In particular, data collection deserves increased emphasis across all project and policy phases. Collecting useful data requires going beyond easily monetized data points to include other information. Such data can help provide insights about costs and benefits that are not well understood, such as the costs of sunny day flooding. Thorough assessment may allow better identification of low-cost, high-impact mitigation and adaptation strategy options, and more data on their benefits may make such best practice options appealing to other communities.

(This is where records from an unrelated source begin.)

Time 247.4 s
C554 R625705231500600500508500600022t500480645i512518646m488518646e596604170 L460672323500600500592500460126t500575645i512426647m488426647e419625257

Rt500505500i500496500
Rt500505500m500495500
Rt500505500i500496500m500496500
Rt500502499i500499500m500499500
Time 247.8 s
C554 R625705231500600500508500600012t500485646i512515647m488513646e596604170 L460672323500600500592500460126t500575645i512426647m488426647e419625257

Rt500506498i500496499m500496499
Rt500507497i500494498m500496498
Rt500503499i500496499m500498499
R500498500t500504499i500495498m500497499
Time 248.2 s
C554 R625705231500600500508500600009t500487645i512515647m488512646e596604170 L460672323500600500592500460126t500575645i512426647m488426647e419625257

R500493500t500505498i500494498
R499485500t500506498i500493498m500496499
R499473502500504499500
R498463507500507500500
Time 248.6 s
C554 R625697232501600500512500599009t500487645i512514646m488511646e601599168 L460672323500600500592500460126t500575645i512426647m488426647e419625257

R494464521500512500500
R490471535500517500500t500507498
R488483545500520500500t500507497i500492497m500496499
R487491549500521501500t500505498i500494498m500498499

Narrative has an especially intriguing potential role, given the community nature of resilience planning. Although a community may be geographically defined by boundaries and a leadership structure, its values are defined by its shared experiences and the narratives that emerge from it. Narratives are largely communication tools, but they also engage imaginations and, in the words of the economist Robert J. Shiller, “have the ability to produce social norms that partially govern our activities, including our economic actions.” For example, in their continued effort to fully relocate from the Alaskan village of Newtok to Mertarvik, a new site nine miles upriver, the Yup’ik people supplement BCA analyses with narrative associated with preservation of their identity as a people who have lived in the area for over 2,000 years.
Regardless of form, all such information should be collected and processed in ways that allow for public distribution and use by other communities, which will save time and effort, especially for those communities that have limited resources.
Boundary organizations have an important role to play in standardizing and storing data, and communities should be incentivized to establish relationships with these organizations. Some of these organizations at the federal level include the National Ocean and Atmospheric Administration’s Regional Integrated Sciences Assessment Program, the US Department of Agriculture’s Cooperative Extension Service, the US Fish and Wildlife Service’s Landscape Conservation Cooperatives, and NIST’s Manufacturing Extension Partnership. At the regional level, these organizations include the Southeast Florida Regional Climate Change Compact and the Regional Climate Collaboratives, among others. These boundary organizations are increasingly focused on resilience projects and are creating research-to-practice networks that directly serve community-level decisionmakers. They have a special opportunity to facilitate collaboration, incorporate local and Indigenous knowledge, and enhance information flow across regional and local stakeholder groups.
To enhance the scope and quality of BCA, it must be rebuilt to encompass the social, natural, human, physical, and institutional knowledge of communities. Otherwise, the process risks missing what is really important and failing to distinguish the characteristics that make projects successful. Developing a more flexible and comprehensive approach to resilience planning, especially when BCA is used, will be an important facet of helping communities thrive in an increasingly uncertain world.